Japanese brewer Asahi Group not to bid for SABMiller’s Eastern European assets

18 May 2016

Japanese brewer Asahi Group Holdings Ltd yesterday said that it will not bid for the Eastern European assets of SABMiller Plc that Anheuser-Busch InBev (AB InBev) has put for sale ahead of regulatory approval for their merger.

Last month, AB InBev said that it would sell SABMiller's assets in the Czech Republic, Hungary, Poland, Romania and Slovakia, including the rights to Pilsner Urquell outside the US before the European regulator takes a call on whether to approve its $104 billion proposed acquisition of its London-based rival (See: AB InBev to sell Central, Eastern European brewing assets to win EU antitrust approval) "We have looked into them but we won't raise our hand to buy," Akiyoshi Koji, president of Asahi Group said in an interview.

Instead, Asahi will focus on raising sales of the Peroni, Grolsch and Meantime beer brands that it agreed to buy from SABMiller last month for 2.55 billion.

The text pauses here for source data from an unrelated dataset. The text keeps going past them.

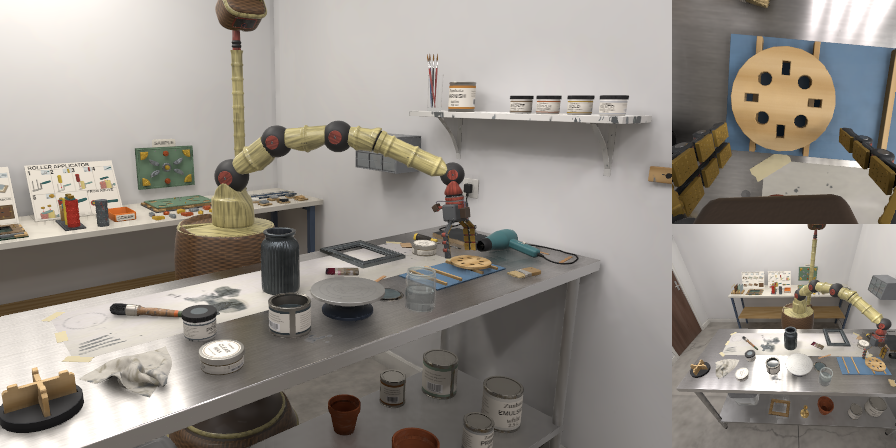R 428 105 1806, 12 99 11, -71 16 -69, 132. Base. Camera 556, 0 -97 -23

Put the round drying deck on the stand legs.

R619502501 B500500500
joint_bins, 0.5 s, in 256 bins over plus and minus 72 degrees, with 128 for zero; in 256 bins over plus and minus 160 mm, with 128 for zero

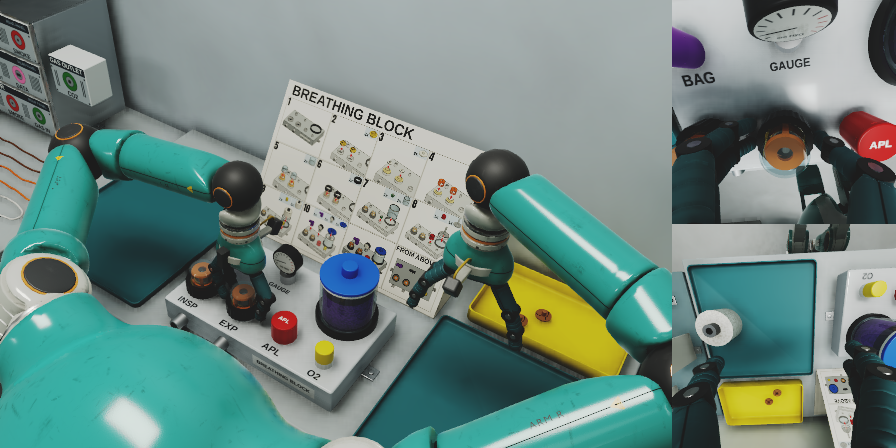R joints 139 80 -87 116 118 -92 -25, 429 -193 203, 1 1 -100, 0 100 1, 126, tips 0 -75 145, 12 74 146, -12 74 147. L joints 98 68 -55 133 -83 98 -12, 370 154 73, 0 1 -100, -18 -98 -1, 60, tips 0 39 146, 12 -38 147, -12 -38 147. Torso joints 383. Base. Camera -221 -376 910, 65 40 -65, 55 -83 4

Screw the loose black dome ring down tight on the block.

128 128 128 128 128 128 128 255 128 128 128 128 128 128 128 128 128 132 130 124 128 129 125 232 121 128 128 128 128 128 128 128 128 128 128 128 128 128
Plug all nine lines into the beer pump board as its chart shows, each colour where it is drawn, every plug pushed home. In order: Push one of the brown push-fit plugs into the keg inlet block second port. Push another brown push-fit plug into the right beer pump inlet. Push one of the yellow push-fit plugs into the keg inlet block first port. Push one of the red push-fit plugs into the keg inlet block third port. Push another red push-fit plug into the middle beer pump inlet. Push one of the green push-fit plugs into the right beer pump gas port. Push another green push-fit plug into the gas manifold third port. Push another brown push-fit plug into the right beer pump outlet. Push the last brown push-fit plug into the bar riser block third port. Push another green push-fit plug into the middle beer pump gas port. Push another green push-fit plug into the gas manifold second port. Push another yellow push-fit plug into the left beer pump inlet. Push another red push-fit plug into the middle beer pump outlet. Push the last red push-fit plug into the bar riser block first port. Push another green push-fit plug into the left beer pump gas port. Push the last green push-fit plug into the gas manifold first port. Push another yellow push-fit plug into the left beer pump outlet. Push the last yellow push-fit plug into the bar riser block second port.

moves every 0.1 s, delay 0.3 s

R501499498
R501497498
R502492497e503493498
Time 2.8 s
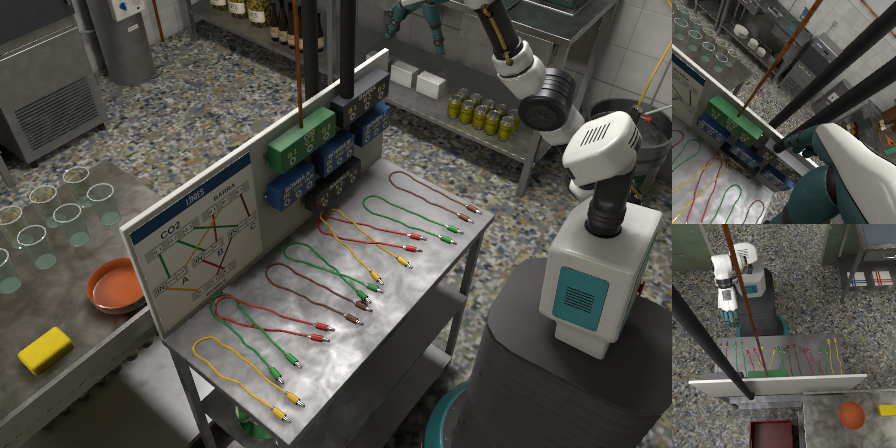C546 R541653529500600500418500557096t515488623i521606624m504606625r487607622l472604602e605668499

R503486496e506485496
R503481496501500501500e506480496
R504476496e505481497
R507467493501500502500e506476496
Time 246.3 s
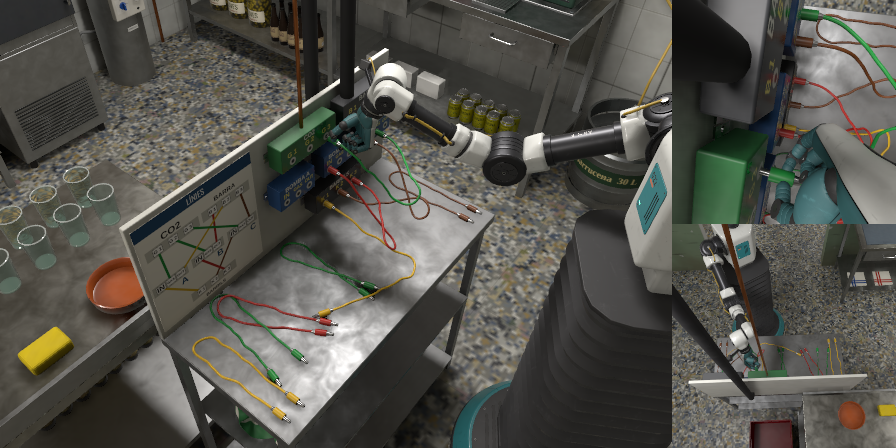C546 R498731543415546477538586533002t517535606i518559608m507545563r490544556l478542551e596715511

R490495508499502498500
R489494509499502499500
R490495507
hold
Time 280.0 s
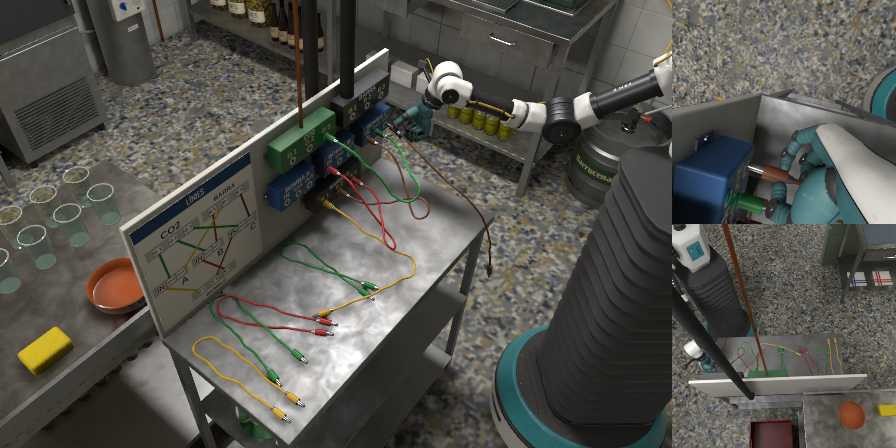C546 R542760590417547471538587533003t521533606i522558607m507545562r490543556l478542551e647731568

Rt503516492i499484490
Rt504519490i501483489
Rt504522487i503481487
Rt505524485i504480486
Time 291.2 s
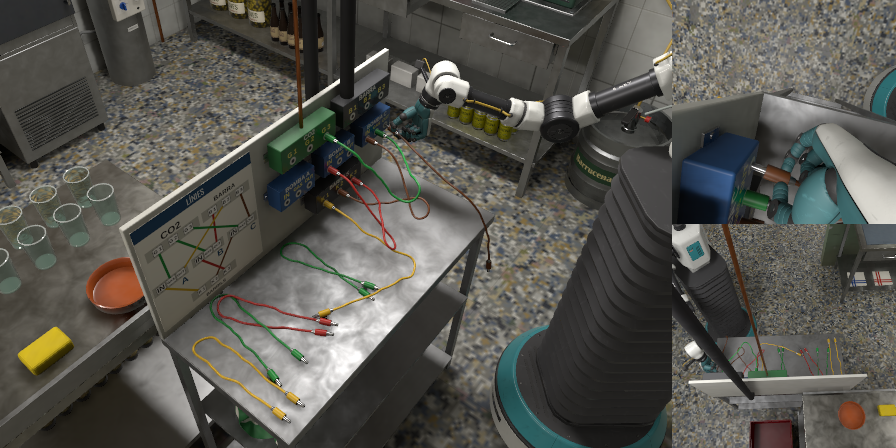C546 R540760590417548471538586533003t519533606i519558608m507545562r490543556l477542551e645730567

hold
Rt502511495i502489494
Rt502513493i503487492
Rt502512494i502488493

The purchase by Asahi, which covers the premium brands and their related businesses in Italy, the Netherlands, the UK and internationally, is conditional on the AB InBev-SABMiller deal getting regulatory approvals.

In order to satisfactorily meet potential regulatory concerns in various countries, SABMiller has agreed to sell its 49-per cent stake in CR Snow to joint-venture partner China Resources Beer. It has also agreed to protect South African jobs and create a $69-million fund to support the local beer industry to gain approval from the South African Competition Commission.

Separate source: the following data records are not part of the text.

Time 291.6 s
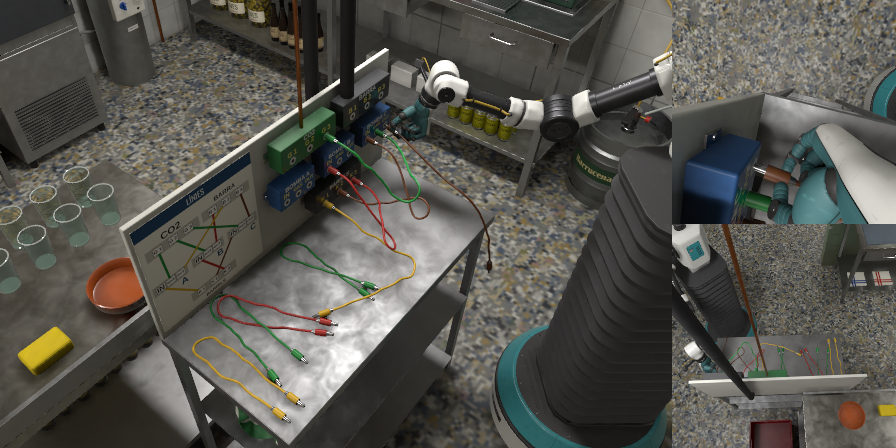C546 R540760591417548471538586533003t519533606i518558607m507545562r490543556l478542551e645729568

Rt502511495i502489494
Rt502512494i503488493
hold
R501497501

AB InBev, which owns Stella Artois, Budweiser and Corona, has already struck a deal to sell SABMiller's 58-per cent stake in MillerCoors to Molson Coors for $12 billion to allay competition concerns in the US and earlier this week agreed to an asset swap with Brazilian brewing company Ambev of its businesses in Latin America. (Anheuser-Busch InBev to swap Latin American assets with Brazil's Ambev) The European regulator has said that it will take a decision on 24 May. It could either approve the acquisition or take it forward to a phase-two review, but it appears that AB InBev plans to obtain approval in the first phase itself as the second phase could be time consuming.

In October 2015, AB InBev offered to buy SABMiller for £44 ($68) per share to become the world's biggest beer company with about 30 per cent share of the global beer market (SABMiller agrees to £44 per share takeover bid from Anheuser-Busch InBev).